Groups | Ratio | PF Acc | ReN Acc | Na Acc | PF BS | ReN BS | Na BS |
---|---|---|---|---|---|---|---|
akiec | 2.5% | 51.9% | 55.6% | 3.7% | 0.741 | 0.671 | 1.289 |
bcc | 2.7% | 56.7% | 76.7% | 56.7% | 0.549 | 0.341 | 0.613 |
bkl | 7.2% | 59.5% | 58.2% | 36.7% | 0.62 | 0.606 | 0.931 |
df | 0.5% | 66.7% | 33.3% | 0.0% | 0.536 | 0.898 | 1.721 |
nv | 81.0% | 83.5% | 90.9% | 96.0% | 0.241 | 0.128 | 0.054 |
vasc | 1.3% | 71.4% | 85.7% | 0.0% | 0.36 | 0.246 | 1.604 |
mel | 4.8% | 53.8% | 48.1% | 32.7% | 0.586 | 0.657 | 0.941 |
Sample Mean | - | 78.6% | 84.8% | 83.6% | 0.308 | 0.213 | 0.234 |
Group Mean | 14.3% | 63.4% | 64.1% | 32.3% | 0.519 | 0.507 | 1.022 |
Discrepancy | 80.4% | 31.7% | 57.5% | 96.0% | 0.501 | 0.769 | 1.667 |
5 Discussion
Here we explore the problem of reducing the risk disparity gaps in the most ethical way possible (i.e., minimizing unnecessary harm).
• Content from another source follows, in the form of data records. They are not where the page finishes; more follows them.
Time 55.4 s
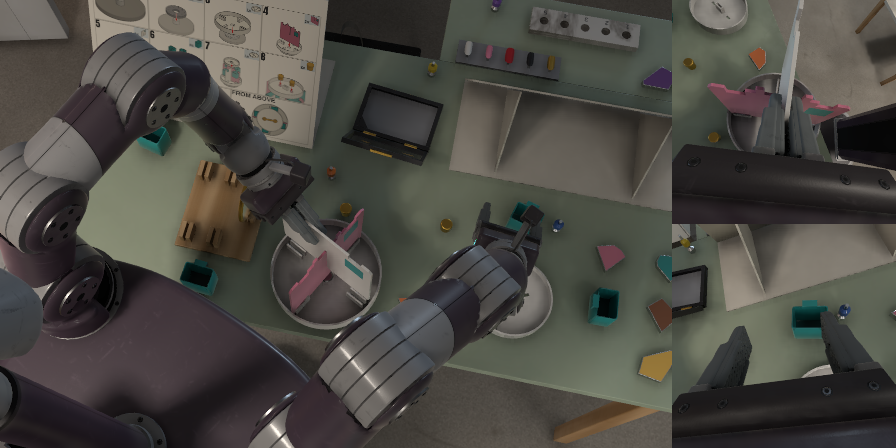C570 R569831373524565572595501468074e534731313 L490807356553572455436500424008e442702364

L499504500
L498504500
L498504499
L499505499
We provide an algorithm that can be used with any standard classification or regression loss to bridge risk disparity gaps without introducing unnecessary harm. We show its performance on two real-world case studies; we take advantage of the fact that our method does not require test-time access to sensitive attributes to frame balanced classification as a fairness problem. In future work, we wish to analyze if we can automatically identify high-risk sub-populations as part of the learning process and attack risk disparities as they arise, rather than relying on preexisting notions of disadvantaged groups or populations. We believe that no-unnecessary-harm notions of fairness are of great interest for several applications, especially so on domains such as healthcare.